Bon. On fait semblant, ça arrive de ne pas entendre, non ? Il insiste le bougre, qui c’est celui
là ? Je me retourne, je suis bien obligée car il hurle mon nom tellement fort que tout le
chapiteau tremble au son de sa voix. Mon médecin, voilà ce qu’il me fallait ! Passer incognito
avec la seule personne qui sait à quel point je suis mal à l’aise dans la foule. Plus jamais, je ne
sortirai de chez moi. « - Bonjour, Monsieur Champfour ». Il est avec sa femme et son fils. Je
ne sais pas quoi dire, si je pouvais mettre ma tête dans mon débardeur kaki je le ferai.
« Julia ! Je ne savais pas que vous aimiez le cirque, au point de…Enfin vous voyez ce que je
veux dire. ». Non, je ne vois pas ce que vous voulez dire, vos mots ne sont pas solides et ne
flottent pas dans l’air en clignotant : bien sur que je sais ce que vous voulez dire, non mais il
est stupide celui-ci ! Sa femme sait, c’est sûr, elle me détaille de ses petits yeux traitres. « En
fait, ben, heu, oui, c’est ça. Oui. ». Je brûle, je chauffe, je suis une cocotte minute. « Et bien,
bon spectacle Julia. ». Voilààà, bon spectacle à vous aussi Monsieur Champfour et passez un
agréable moment surtout : « Merci. Monsieur Champfour ». J’avance, je me laisse glisser
dans la foule, jusqu’au moment où mon postérieur est happé par un petit coin du banc en
bois numéro 48. Je suis bien là. Assise, je ferme les yeux et respire un bon coup.
Roulements de tambours, et bruits de pluie qui tombe : ça commence. Les clowns ici n’ont
ni nez rouge, ni vêtements d’arlequin, ils sont musclés, en maillot de bain et cabriolent
comme des gymnastes : je crois qu’on appelle ça le « nouveau cirque », celui sans animaux
enfermés et maltraités, ça me plait. Il y a aussi une musique douce, c’est un cirque balnéaire,
une thérapie délectable. Je me gratte un peu de temps en temps et ne cesse de bouger mes
jambes, mais ça va. Ca pourrait aller mieux, mais je suis fière de moi. Les gens commencent à
bailler, autour, je pourrais presque dire qu’ils baillent tous en chœur et soudain je trouve
que cette foule d’abeilles, si festive tout à l’heure, ne ressemble plus qu’à un tas de gros
bourdons endormis. Et moi au milieu de la ruche, je ne baille pas. O ! Non. Je suis si
heureuse que je crois avoir une couleur rosée, celle des jours les meilleurs.
Le spectacle prend fin, c’était vraiment formidable. Mais comme on ne change pas une
équipe qui gagne, je me lève avant tout le monde, quitte à rater le rappel. Et je cours, je
cours, laissant derrière moi les applaudissements vrombir, direction : maison. Je gravis les
escaliers comme si j’étais poursuivie par une horde de villageois en furie : vous qui sortez
peu à peu du chapiteau. Masse grondante endormie. Vous avez eu votre compte
d’émerveillement, vous avez été plutôt sympas et ne m’avez pas trop regardée.
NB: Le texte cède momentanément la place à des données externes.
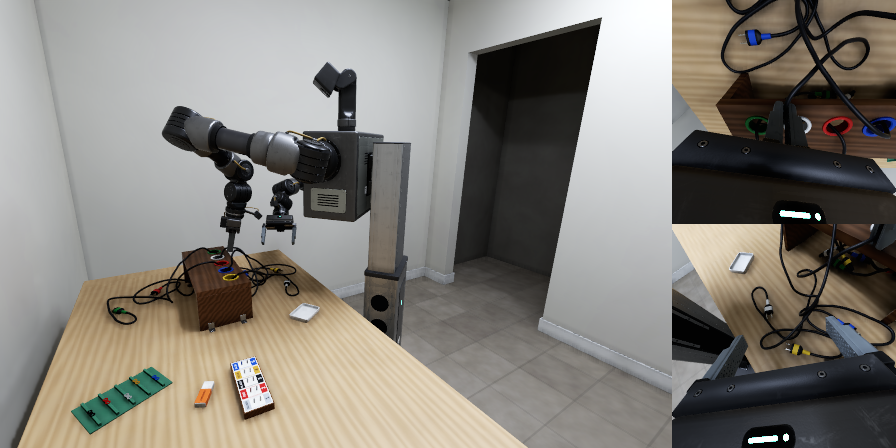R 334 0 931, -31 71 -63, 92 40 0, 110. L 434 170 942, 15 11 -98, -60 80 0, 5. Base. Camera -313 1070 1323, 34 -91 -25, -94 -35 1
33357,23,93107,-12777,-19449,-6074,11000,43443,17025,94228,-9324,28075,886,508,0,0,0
Me voilà, de retour, collée à ma fenêtre, là haut, au quatrième. Je suis assez heureuse,
jamais je n’aurais cru un jour pouvoir sortir de chez moi, seule, pour me fondre dans une
foule inconnue et grouillante. Rien que d’y penser ça me fait froid dans le dos. Je me remets
donc à mon cake, laissé en plant, là, il y a environ deux heures. De toute façon je ne pourrai
pas m’endormir tout de suite, je suis bien trop excitée. Et qu’est ce que je vois ? Là, sortant
discrètement du chapiteau, en entortillant nerveusement la manche gauche de son pull. Le
beau gars. Je vous en ai parlé tout à l’heure, il ne me voyait pas quand je vous regardai tous.
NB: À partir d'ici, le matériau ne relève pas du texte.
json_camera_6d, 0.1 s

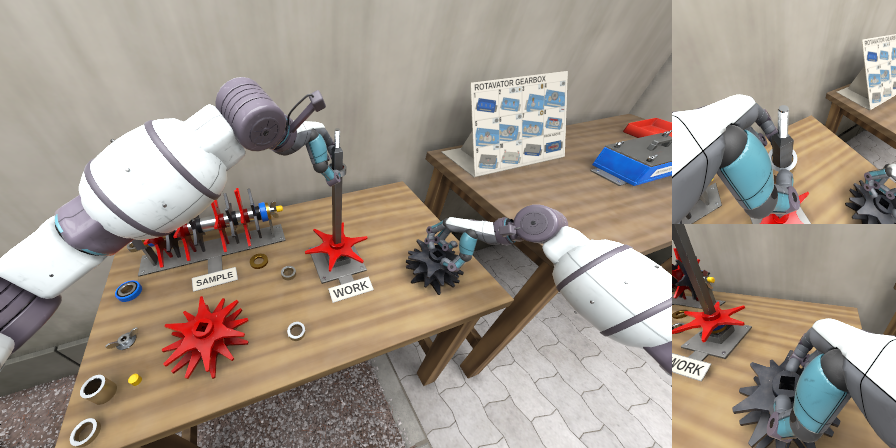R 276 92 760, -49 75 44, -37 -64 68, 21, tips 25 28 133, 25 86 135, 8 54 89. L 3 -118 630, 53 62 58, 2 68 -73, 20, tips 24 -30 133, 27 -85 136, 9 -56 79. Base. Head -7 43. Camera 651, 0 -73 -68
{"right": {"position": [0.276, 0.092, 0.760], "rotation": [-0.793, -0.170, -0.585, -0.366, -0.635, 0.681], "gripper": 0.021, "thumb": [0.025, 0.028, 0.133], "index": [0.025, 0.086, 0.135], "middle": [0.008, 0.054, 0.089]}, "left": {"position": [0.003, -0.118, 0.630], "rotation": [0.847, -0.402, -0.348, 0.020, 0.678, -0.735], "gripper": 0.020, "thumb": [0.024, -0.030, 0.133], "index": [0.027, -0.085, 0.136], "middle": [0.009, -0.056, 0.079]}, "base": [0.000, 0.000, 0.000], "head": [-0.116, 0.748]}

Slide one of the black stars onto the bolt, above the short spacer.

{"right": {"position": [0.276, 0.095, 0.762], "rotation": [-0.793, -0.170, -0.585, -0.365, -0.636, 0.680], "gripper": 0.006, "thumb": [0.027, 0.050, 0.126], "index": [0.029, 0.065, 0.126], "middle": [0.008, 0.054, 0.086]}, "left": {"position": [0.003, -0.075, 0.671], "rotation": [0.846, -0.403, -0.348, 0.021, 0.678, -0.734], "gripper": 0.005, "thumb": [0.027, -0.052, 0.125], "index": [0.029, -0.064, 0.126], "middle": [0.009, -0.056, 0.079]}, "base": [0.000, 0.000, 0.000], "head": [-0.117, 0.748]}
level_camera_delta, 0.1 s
Il n’a pas l’air très à l’aise. Il est même un peu vert, à la lumière des lampions du cirque. Mon
dieu, il me regarde ! Il a levé la tête et regarde ma fenêtre, là au quatrième.
Mais que voulez vous ? On ne change pas une équipe qui gagne : alors moi, je la baisse ma
tête. Et n’osant affronter le beau regard qui me scrute, je préfère lorgner les zestes de citron
acide qui tentent, tant bien que mal, de se mêler au reste de la pâte.